But let’s retrace exactly how the young Narciso Manzano actually became one of the first Filipinos to be an officer in the US Army:

Young Manzano enrolled in the University of Santo Tomas. He was a brilliant student, graduated very young at 18 years old, and took a position in the faculty of the mathematics and engineering department. Soon after he assumed his faculty position, the US Army began recruiting engineers in the Philippines. Those selected would become commissioned officers in the US regular Army, equal in salary and rank to American officers. Manzano, given his early ambition to be an officer in the Spanish Army, immediately applied. He was turned down because he wasn't 21. He also didn't meet the Army's physical height and weight requirements. He looked and weighed much like a 16-year-old American.  However, several weeks later, he applied again. This time he lied about his age. He also stuffed himself unmercifully with bananas to raise his weight. He passed the initial screening.

Photo of Manzano’s championship soccer team with its mix of players most members of the wealthy Manila elite and an interesting mix of other team mates. He is 18 years old and front and center holding what looks to be the game ball which may indicate he was the team captain. He was a civil engineering student at Santo Tomas Univeristy at the time. They had just won the tournament played at Luneta Park.

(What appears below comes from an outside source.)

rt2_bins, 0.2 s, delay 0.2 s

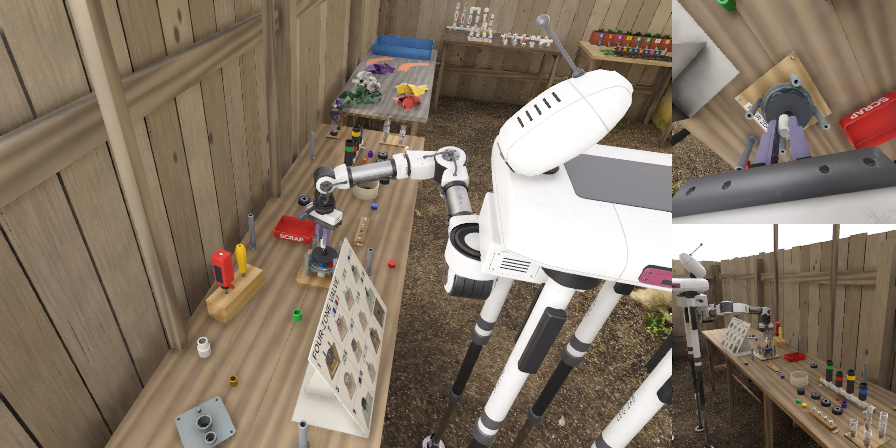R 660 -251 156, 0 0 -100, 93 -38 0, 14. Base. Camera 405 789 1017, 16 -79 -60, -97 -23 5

The US Army required all candidates who passed the initial screening to take a written exam. He took it and passed - No. 1. Time had passed, however, and the need for engineers had changed since the initial recruitment announcement was made. The U.S. Army decided it didn't need many more officer candidates and imposed another exam, a much more difficult and oral one to be conducted by a panel of three officers.

Now, this was a problem. Although Manzano read English easily, particularly mathematical and engineering texts, he had a very limited ability to speak the language. “Yes,” “no,” and “maybe” had been enough to get to where he was at. He was staring into the jaws of linguistic failure.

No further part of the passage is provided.